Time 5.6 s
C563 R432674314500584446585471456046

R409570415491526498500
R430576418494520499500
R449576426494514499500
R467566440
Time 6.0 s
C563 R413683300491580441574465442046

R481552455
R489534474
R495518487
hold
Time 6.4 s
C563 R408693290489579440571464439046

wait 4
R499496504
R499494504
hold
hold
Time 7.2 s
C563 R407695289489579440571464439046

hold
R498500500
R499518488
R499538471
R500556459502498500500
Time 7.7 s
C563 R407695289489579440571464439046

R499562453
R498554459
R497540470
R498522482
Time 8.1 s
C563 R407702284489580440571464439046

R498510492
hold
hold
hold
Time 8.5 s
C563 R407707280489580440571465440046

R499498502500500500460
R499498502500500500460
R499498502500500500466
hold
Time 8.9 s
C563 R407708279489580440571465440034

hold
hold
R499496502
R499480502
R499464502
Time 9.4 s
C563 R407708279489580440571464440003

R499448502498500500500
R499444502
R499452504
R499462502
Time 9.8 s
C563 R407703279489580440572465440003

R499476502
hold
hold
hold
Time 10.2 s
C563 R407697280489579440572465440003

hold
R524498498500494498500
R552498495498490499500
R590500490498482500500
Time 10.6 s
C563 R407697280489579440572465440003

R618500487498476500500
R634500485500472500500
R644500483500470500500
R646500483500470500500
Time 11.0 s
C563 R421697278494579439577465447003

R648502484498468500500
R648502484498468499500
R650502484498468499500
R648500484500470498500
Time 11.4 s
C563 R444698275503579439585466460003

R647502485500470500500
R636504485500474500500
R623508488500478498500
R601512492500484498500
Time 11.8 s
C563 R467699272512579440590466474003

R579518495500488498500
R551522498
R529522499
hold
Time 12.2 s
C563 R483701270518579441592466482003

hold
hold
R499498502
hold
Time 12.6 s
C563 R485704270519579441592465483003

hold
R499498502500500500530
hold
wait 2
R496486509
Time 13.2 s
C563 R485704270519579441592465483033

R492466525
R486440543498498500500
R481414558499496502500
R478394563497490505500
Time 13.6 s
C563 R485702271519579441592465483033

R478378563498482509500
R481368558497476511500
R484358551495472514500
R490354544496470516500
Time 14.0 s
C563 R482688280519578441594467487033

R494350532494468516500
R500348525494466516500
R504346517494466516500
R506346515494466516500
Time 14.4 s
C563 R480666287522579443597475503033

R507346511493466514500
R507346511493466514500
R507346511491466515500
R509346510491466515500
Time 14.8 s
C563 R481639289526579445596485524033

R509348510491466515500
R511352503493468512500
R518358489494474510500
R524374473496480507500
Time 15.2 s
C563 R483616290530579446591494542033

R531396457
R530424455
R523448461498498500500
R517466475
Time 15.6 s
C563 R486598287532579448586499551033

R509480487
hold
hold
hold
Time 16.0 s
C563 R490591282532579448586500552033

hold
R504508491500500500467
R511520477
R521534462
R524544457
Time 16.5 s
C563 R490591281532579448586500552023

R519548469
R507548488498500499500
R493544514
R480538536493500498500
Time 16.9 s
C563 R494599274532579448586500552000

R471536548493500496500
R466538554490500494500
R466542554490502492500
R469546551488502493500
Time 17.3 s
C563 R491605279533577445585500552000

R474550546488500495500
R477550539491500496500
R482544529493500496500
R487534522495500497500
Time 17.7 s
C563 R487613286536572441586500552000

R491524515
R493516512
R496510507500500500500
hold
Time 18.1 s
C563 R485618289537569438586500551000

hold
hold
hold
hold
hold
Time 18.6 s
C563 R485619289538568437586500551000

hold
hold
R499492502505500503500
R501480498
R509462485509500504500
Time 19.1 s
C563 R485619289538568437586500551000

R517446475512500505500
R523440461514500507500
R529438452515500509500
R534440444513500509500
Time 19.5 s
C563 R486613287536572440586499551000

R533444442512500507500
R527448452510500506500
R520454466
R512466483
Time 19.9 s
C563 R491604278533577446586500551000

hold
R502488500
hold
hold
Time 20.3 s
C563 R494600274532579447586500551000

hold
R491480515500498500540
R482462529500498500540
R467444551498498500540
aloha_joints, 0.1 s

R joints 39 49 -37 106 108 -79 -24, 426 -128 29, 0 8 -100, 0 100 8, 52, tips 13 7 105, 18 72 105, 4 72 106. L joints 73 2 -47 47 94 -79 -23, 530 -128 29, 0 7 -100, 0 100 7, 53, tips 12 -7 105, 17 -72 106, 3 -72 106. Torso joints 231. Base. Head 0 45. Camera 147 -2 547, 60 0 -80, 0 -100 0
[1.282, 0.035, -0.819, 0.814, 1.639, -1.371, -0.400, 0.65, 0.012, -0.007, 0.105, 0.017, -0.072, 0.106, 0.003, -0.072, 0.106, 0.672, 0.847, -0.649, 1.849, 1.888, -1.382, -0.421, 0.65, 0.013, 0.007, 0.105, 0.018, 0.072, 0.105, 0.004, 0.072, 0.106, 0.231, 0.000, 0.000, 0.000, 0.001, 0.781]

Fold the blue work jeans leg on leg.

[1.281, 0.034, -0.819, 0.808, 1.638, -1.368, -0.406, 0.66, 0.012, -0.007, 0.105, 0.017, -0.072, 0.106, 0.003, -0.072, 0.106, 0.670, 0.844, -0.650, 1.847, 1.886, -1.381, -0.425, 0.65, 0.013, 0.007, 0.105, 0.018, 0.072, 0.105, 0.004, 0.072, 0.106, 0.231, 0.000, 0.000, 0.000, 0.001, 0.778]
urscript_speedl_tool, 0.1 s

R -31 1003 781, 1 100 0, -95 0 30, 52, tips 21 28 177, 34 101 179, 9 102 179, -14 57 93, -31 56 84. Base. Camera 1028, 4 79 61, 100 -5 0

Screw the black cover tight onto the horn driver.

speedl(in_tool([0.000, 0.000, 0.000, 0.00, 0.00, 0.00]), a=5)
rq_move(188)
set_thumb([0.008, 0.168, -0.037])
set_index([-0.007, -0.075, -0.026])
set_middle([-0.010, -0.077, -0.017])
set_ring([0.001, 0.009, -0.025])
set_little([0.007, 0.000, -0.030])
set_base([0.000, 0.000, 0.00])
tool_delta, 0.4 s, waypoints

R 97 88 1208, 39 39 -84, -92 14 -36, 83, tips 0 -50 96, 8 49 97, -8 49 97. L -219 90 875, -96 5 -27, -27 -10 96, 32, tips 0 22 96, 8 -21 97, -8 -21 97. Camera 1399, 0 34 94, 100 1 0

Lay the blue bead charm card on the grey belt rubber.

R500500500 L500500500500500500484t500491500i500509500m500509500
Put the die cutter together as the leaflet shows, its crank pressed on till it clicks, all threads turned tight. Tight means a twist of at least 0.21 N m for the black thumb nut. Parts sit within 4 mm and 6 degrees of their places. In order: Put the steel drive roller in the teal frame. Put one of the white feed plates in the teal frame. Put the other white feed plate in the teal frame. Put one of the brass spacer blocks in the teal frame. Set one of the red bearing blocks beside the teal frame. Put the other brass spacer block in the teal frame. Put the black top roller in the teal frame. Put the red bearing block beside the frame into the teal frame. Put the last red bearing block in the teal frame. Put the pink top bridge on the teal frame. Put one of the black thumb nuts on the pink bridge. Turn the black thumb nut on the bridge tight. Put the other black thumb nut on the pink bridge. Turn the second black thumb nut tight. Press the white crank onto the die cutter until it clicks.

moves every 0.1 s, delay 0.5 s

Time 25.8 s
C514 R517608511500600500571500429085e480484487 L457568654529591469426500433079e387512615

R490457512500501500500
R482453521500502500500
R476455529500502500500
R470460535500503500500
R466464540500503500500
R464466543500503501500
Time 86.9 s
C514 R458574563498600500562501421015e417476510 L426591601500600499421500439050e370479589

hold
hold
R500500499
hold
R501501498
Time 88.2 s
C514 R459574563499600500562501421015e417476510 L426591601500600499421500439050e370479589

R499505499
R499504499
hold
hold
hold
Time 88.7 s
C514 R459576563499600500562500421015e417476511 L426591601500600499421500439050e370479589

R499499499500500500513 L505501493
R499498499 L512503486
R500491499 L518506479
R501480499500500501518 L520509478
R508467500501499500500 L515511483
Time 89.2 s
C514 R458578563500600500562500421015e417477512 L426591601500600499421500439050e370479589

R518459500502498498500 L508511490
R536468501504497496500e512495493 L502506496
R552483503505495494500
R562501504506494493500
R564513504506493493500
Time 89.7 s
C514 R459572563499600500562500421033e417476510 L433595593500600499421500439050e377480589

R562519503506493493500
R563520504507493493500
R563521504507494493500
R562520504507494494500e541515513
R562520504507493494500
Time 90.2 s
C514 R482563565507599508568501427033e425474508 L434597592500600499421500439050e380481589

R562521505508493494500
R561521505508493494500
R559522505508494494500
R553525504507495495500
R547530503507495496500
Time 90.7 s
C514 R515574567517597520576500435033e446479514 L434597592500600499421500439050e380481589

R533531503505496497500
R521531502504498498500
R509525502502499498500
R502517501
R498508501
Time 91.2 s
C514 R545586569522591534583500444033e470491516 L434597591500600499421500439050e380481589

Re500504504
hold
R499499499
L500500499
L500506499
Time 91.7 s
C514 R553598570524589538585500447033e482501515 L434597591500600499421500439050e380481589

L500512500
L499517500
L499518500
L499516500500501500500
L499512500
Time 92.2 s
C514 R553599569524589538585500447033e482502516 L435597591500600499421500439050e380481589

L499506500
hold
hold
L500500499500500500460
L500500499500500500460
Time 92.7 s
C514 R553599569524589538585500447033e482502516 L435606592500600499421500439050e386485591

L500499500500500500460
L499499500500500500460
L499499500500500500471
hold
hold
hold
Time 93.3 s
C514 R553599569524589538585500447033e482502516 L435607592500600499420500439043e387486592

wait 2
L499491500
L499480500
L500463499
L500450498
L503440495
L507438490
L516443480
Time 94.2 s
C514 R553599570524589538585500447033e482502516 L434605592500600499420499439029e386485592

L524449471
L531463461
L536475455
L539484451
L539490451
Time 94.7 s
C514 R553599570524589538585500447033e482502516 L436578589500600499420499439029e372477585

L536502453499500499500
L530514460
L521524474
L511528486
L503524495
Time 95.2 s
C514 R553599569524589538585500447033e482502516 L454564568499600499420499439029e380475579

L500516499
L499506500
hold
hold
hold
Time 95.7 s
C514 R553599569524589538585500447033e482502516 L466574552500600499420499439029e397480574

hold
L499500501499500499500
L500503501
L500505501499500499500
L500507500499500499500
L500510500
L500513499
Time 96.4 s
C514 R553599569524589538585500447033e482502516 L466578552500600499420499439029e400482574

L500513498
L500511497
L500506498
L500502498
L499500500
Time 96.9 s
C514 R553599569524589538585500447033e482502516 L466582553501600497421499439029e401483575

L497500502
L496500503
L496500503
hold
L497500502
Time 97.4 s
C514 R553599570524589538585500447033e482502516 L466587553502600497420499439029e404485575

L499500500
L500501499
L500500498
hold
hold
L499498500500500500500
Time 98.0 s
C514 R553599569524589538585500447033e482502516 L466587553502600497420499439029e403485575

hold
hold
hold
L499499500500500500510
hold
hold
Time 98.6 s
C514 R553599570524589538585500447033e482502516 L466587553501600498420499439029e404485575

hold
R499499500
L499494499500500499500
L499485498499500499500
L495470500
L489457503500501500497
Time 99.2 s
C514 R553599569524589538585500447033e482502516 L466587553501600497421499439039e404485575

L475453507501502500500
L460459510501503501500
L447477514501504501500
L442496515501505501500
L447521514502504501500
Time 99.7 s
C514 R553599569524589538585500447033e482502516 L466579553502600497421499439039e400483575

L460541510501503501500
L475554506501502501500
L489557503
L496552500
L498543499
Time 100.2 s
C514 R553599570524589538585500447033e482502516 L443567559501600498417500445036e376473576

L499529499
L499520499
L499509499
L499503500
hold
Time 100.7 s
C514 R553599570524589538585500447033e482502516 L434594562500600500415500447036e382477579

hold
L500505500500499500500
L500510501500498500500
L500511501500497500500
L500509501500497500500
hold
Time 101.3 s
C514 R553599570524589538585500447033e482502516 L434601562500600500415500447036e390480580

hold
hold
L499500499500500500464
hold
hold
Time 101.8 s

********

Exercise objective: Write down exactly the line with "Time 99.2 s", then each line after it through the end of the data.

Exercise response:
Time 99.2 s
C514 R553599569524589538585500447033e482502516 L466587553501600497421499439039e404485575

L475453507501502500500
L460459510501503501500
L447477514501504501500
L442496515501505501500
L447521514502504501500
Time 99.7 s
C514 R553599569524589538585500447033e482502516 L466579553502600497421499439039e400483575

L460541510501503501500
L475554506501502501500
L489557503
L496552500
L498543499
Time 100.2 s
C514 R553599570524589538585500447033e482502516 L443567559501600498417500445036e376473576

L499529499
L499520499
L499509499
L499503500
hold
Time 100.7 s
C514 R553599570524589538585500447033e482502516 L434594562500600500415500447036e382477579

hold
L500505500500499500500
L500510501500498500500
L500511501500497500500
L500509501500497500500
hold
Time 101.3 s
C514 R553599570524589538585500447033e482502516 L434601562500600500415500447036e390480580

hold
hold
L499500499500500500464
hold
hold
Time 101.8 s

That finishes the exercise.